Neuropsychological thinking at everyday clinical practice

In this paper, at first I noted the way how to pick up the neuropsychological signs and symptoms during routine neurological examination, and their diagnostic power. Second, I presented the clinical approach for dementia. Medical history should be obtained from both patients themselves and their caregivers. Examination of daily living activities and behavioral and psychological symptoms are necessary as well as neuropsychological examination.

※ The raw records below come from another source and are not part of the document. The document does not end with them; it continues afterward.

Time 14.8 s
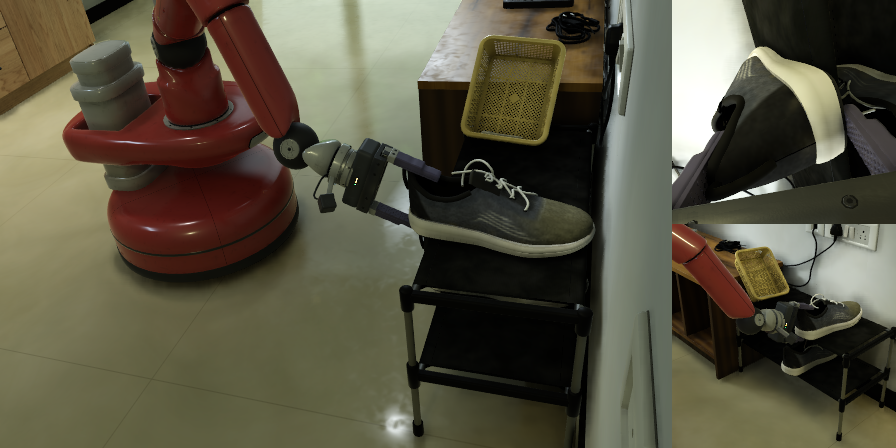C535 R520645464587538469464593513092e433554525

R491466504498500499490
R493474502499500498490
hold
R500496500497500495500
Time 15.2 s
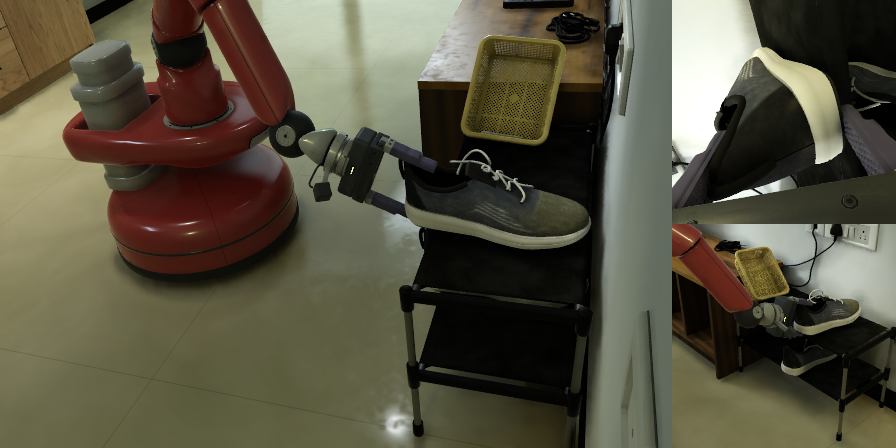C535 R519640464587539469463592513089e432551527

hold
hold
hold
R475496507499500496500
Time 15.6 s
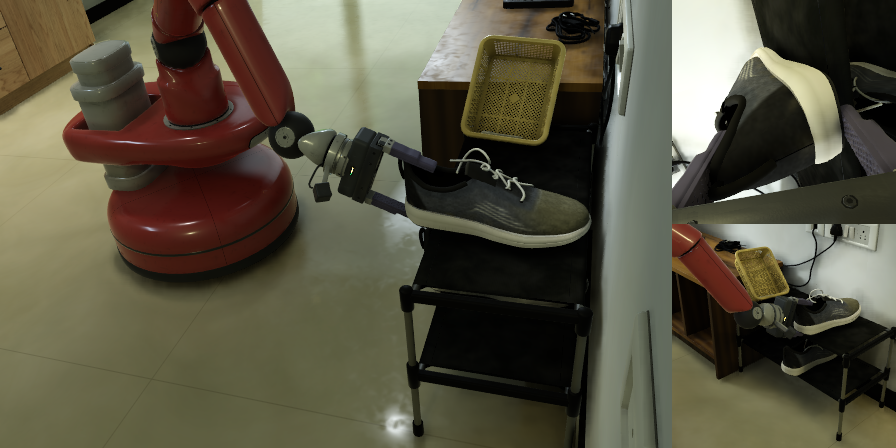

Communication disorder in chronic stage stroke patients

Although aphasia is a common neurological condition, and its diagnostic procedure is mostly established, it is not easy to fully evaluate the communicative ability of each patient, as there are huge interindividual differences among patients, and their abilities may vary depending on their circumstances. Even with the advancement of neuroimaging technique, the relationship between lesion localizations and symptoms remains elusive. To evaluate their residual abilities which helps daily communication, it is valuable to observe their abilities in a setting which reflects real social contexts. In this presentation a patient with total aphasia who showed rich communicative abilities in a group therapy setting is presented, which was discrepant from his results of standardized language evaluation. We found that his residual communicative abilities have things much in common with linguistic abilities shown to reside in the right hemisphere. The observation also revealed that the group treatment of patients with chronic aphasia provides a unique occasion to participate in social activities which helps to fulfill their psychosocial needs.